Experimental program
Comparison scheme
Effect test

Embodiment 1

[0089] Transformation of Tobacco, Lettuce and Arabidopsis

[0090] Transformation of lettuce (Lattuca sativa cv. Evola) was carried out according to the method of Curtis et al. ((1994) J. Exp. Bot., 45, 1441). Transformation of Arabidopsis thaliana was performed by the method described by Clarke et al. ((1992) Plant. Mo1. Bio1. Rep., 10, 178) or by the method described by Valvekens et al. (1988) Proceedings of the National Academy of Sciences of the United States (Proc. Natl. Acad. Sci. USA), 85, 5536).
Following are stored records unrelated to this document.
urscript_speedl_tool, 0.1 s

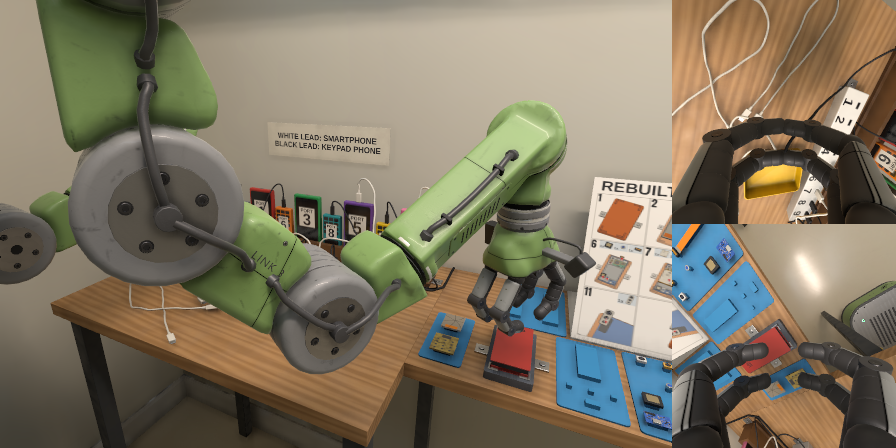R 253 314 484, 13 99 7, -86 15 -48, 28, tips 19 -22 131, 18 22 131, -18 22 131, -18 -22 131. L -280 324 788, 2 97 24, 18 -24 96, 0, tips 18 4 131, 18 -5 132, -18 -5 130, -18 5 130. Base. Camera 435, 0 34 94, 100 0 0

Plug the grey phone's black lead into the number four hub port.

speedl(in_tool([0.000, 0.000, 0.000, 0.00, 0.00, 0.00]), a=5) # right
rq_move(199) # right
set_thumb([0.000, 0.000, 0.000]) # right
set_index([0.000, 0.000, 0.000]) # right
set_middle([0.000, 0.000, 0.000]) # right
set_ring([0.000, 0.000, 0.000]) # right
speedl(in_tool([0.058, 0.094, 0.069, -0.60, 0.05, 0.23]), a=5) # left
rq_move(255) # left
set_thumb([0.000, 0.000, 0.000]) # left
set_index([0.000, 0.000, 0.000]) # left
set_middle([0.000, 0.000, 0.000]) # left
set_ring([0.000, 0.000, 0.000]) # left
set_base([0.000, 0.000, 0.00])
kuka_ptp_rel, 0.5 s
[0091] In vitro shoots of tobacco (Micotiana tabacum) Samsun NN were grown on minimal MS20 medium (containing Murashige and Skoog basic salts and vitamins, 20 g sucrose, no hormones) for 4 weeks until they developed fully grown leaves. For in vitro shoots of Nicotiana Samsun NN were grown together with strains of Agrobacterium on minimal transformation medium stored at -80°C in 35% glycerol stock. Agrobacteria were grown on solid LLC medium containing RTK at 29°C for 3 days...

Embodiment 2

[0094] Example 2 Construction of plasmids pVDH403, pVDH417, pVDH512 (=pMOG1301) and pVDH517

[0095]The construction diagrams of pVDH403 and pVDH407 are shown in Figure 5 and Figure 6, respectively. The intermediate plasmids pVDH321 and pVDH318 in this scheme were constructed as described in PCT / EP97 / 02497. pVDH398 contains the Tap1 promoter described by Nacken et al. (Mol Genetics, 229, 129-136, 1991).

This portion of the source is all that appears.